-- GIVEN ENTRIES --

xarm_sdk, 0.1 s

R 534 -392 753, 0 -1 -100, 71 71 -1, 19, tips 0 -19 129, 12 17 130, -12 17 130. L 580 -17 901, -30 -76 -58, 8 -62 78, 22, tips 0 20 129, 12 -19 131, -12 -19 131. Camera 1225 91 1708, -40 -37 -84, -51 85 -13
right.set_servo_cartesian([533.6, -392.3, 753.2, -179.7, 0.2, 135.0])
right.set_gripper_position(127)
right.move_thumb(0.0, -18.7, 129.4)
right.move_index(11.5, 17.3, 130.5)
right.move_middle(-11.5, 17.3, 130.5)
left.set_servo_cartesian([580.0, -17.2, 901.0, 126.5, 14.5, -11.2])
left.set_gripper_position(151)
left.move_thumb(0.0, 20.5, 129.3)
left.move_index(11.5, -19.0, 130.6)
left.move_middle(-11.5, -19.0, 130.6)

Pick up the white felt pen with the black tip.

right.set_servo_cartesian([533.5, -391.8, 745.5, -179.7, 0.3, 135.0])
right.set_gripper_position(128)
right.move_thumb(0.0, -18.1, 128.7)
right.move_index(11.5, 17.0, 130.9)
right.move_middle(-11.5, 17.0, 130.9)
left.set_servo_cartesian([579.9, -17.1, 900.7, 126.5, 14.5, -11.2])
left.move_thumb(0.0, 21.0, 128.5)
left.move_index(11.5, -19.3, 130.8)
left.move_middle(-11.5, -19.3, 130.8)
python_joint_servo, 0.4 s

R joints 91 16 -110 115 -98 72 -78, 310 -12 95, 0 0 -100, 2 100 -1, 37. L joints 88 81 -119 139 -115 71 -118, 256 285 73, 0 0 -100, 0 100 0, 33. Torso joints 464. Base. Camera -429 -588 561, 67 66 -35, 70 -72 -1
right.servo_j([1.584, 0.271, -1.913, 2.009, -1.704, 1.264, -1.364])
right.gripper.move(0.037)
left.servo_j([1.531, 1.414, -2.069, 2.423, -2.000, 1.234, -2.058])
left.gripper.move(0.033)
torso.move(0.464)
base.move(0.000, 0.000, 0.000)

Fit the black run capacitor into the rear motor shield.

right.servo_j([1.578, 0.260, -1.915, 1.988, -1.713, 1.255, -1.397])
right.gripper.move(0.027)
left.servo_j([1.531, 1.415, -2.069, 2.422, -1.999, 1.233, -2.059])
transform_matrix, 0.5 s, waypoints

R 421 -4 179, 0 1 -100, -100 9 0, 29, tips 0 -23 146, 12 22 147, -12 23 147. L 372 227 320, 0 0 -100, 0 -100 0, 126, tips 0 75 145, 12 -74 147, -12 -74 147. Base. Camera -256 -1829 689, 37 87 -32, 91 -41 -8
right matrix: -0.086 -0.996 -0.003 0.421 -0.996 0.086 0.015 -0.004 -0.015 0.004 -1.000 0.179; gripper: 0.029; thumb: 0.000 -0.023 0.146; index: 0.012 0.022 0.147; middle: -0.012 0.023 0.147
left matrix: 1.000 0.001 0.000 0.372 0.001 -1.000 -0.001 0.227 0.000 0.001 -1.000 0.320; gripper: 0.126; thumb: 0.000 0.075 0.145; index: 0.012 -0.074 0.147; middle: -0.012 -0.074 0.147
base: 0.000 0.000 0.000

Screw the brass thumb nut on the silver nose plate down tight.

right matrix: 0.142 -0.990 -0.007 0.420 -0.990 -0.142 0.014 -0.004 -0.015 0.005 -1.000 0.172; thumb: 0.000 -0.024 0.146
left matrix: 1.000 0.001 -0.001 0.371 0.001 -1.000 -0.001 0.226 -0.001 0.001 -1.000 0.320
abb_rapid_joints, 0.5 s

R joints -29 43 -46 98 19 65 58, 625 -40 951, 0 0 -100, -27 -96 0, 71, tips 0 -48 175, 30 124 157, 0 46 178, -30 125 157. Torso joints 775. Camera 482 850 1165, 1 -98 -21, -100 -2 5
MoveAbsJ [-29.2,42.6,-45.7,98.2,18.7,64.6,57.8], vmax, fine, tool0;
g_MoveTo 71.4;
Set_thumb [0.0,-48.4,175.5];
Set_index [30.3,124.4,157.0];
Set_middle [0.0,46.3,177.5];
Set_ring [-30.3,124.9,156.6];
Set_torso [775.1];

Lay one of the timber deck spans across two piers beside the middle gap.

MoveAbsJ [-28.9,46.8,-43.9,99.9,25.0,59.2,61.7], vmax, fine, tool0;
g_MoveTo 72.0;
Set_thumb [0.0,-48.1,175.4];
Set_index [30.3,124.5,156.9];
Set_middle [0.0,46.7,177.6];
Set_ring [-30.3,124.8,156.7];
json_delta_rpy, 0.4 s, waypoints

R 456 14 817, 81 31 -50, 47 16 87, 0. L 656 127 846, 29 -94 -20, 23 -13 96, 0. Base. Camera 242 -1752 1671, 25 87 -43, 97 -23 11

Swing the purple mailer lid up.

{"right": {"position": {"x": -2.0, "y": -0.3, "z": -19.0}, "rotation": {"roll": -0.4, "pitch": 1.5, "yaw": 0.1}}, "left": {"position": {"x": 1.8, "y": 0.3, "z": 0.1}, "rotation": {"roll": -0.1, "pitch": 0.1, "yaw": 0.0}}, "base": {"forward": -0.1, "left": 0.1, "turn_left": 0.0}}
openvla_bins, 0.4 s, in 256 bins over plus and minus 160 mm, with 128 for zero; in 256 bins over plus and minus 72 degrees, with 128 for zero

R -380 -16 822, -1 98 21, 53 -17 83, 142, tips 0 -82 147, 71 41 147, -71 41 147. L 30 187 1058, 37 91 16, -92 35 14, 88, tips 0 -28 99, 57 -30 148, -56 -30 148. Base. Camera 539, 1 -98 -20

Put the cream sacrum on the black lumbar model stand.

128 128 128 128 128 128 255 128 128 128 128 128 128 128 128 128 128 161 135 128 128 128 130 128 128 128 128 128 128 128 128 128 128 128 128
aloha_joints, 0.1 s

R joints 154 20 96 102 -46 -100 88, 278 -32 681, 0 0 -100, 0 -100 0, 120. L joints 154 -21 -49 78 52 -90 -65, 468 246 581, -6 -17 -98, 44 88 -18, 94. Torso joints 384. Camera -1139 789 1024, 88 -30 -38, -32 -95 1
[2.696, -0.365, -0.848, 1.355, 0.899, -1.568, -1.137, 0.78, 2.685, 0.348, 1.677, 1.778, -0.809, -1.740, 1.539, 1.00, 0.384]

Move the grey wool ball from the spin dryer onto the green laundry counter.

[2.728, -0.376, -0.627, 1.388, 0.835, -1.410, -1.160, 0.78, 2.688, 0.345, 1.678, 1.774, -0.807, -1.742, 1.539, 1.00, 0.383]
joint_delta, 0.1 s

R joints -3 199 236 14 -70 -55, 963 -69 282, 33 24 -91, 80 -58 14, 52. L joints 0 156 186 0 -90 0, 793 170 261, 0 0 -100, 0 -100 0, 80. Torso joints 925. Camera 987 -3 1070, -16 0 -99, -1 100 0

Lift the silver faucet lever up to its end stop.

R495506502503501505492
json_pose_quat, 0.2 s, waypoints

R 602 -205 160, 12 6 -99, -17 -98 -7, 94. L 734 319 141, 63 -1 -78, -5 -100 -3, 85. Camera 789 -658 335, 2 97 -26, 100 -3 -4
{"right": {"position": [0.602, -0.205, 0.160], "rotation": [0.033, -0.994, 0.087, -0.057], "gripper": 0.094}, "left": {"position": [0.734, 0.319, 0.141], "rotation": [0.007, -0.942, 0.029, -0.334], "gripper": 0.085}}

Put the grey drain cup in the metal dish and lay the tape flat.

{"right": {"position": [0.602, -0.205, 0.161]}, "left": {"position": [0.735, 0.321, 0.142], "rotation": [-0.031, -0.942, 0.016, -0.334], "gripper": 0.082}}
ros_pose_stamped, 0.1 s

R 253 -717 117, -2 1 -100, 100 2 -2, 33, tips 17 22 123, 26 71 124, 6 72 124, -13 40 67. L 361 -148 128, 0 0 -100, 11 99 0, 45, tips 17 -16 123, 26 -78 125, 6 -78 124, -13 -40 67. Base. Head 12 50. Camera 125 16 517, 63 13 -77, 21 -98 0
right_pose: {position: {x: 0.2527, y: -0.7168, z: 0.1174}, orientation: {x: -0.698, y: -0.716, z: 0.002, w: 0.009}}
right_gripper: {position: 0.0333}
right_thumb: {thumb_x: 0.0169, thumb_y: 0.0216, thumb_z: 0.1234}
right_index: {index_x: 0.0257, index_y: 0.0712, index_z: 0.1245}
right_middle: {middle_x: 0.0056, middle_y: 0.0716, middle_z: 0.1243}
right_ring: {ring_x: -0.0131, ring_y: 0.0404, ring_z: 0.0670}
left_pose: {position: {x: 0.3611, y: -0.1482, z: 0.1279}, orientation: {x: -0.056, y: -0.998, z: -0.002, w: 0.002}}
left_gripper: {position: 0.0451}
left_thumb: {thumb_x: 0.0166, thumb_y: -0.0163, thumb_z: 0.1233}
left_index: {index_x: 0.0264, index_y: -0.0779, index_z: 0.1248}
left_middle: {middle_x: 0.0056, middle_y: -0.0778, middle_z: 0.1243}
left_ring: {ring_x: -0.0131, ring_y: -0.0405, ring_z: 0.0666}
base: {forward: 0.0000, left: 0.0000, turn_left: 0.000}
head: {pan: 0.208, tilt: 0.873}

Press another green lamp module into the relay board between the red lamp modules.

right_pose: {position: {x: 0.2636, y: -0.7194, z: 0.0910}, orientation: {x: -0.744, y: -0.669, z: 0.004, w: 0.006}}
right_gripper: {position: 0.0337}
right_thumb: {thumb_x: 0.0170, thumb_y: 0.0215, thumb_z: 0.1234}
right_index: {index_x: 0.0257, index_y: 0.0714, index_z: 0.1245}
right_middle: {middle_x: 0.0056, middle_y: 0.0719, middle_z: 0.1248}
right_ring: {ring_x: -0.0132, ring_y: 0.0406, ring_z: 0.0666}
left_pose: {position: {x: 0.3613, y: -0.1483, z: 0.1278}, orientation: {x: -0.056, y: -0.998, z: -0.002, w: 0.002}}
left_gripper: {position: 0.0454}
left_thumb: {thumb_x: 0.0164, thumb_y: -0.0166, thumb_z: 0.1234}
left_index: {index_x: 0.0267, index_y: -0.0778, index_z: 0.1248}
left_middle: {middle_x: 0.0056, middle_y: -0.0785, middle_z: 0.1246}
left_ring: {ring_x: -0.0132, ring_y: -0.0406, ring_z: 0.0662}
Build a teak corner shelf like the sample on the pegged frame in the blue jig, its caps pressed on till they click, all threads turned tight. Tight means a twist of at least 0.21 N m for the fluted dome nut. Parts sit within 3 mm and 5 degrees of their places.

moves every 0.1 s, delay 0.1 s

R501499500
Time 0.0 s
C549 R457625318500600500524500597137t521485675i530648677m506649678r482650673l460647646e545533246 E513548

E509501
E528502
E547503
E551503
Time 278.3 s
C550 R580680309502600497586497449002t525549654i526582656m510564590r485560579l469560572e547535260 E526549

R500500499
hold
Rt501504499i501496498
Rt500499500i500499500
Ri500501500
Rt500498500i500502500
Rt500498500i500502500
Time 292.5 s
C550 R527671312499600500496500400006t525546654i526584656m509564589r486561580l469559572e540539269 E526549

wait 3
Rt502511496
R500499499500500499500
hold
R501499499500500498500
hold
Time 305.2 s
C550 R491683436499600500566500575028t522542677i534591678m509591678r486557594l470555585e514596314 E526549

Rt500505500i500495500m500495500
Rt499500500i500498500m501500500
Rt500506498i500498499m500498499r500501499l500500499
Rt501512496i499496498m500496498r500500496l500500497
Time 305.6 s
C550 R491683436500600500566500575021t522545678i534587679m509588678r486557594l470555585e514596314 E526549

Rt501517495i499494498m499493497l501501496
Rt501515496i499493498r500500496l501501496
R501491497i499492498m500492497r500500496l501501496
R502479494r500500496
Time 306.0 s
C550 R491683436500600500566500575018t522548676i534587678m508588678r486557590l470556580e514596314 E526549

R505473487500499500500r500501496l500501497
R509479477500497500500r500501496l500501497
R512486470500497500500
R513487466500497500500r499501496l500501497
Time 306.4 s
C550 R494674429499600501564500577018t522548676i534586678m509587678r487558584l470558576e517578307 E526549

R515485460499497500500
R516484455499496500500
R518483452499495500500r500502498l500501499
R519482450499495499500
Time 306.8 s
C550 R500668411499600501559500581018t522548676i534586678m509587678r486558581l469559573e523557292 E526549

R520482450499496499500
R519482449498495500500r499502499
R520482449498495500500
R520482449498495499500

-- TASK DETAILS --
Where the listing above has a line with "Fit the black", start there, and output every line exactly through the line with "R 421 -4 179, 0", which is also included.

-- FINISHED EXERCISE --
Fit the black run capacitor into the rear motor shield.

right.servo_j([1.578, 0.260, -1.915, 1.988, -1.713, 1.255, -1.397])
right.gripper.move(0.027)
left.servo_j([1.531, 1.415, -2.069, 2.422, -1.999, 1.233, -2.059])
transform_matrix, 0.5 s, waypoints

R 421 -4 179, 0 1 -100, -100 9 0, 29, tips 0 -23 146, 12 22 147, -12 23 147. L 372 227 320, 0 0 -100, 0 -100 0, 126, tips 0 75 145, 12 -74 147, -12 -74 147. Base. Camera -256 -1829 689, 37 87 -32, 91 -41 -8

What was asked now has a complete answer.